What if we were to take a webcam, face it towards a blank wall, and use a laser pointer to "draw" on the wall? Could we use this as a means of gesture recognition? Click the thumbnail below to watch a demo.
The app was written in C# using Visual Studio and makes use of the AForge framework (specifically v2.2.2). The AForge dlls are included in the libs folder and copies should be placed in the same folder as the LaserGestures executable.
The app listens on TCP port 5678 and can forward recognised gestures to any connected clients. In the demo above I am forwarding gestures to AutoHotKey to control the music player.

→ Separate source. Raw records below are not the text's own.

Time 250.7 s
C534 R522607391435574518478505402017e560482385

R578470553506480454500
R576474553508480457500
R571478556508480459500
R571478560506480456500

Gestures are drawn with a focus on strokes going in one of eight directions. By focusing on straight lines this lends itself well to what the average person could reliably draw on a wall from a distance and gives us a reasonable margin of error (users can be off by 22.5 degrees to either side of their intended stroke).
With single-segment strokes we would have only eight possible gestures. We can, however, increase our gesture space exponentially by allowing strokes to be chained together and also broken up (by a small delay).

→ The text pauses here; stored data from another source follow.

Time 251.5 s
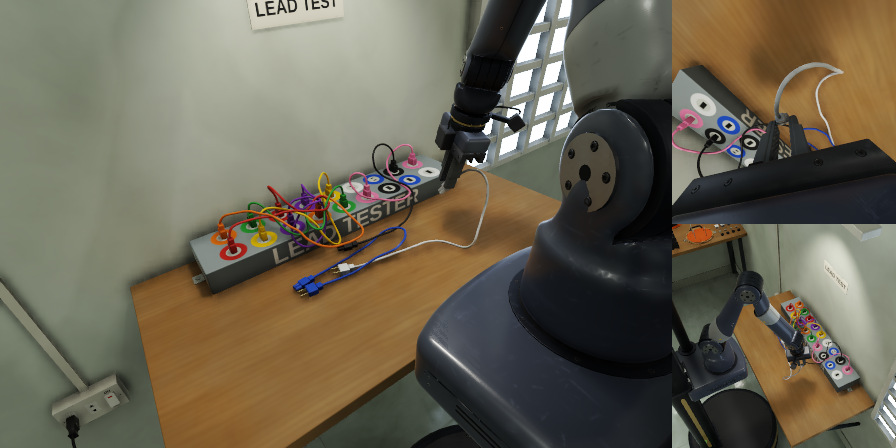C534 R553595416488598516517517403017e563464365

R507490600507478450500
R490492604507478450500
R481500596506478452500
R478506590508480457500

The eight directions are also given a single character alias (which maps to the numpad of a keyboard). This allows us to describe a gesture succinctly as a string in the app.
Static gestures are great; they are easy to define, quick to draw and we can perform a single repeatable action. But what if we wanted the app to act dynamically, that is, perform a sustained action that changes (and possibly scales) depending on the laser point's continued motion? This would be better suited for actions that benefit from a finer degree of control, such as changing the volume as shown in the demo.

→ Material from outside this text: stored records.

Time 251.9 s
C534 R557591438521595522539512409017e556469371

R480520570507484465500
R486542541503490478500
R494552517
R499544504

The app currently recognises two types of dynamic gestures:
- TURN: this simulates the turning of a knob and can send a "-" or "+" message.
- SEEK: this measures the laser point's horizontal distance from its starting location and will send a message with a ± number that scales proportionally.
To perform a dynamic gesture you simply need to draw a "dot" before the intended gesture and then immediately press again to keep the laser point on. The app will remain in that particular dynamic mode until the point disappears.
A captured gesture is essentially a list of 2d points; the higher the framerate of the webcam then the more points there will be. The app defines an interface called Filter which will process the list of points in some fashion to "clean" the input. Several Filters are implemented and they can be arranged into a sequence where the points list will be processed by each Filter in turn. We can adjust certain thresholds on some of the Filters, add/remove/reorder them within the sequence or indeed create new ones.
If the webcam isn't orthogonal to the drawing surface then the angles of certain strokes may not be interpreted correctly (Keystone effect). In the webcam calibration menu, we can have the user draw their best approximation of a square on the wall and use that to apply an image transformation to the stream.
When a user draws a gesture, the app will take the filtered input and check to see if it matches any in the current gesture list. To give the user some leeway in their drawing ability, if no match is found then the app checks to see how close they may have came. We use a modified Levenshtein distance algorithm which scores similar stroke directions higher (for example with the character U then a 9 is more similar than R).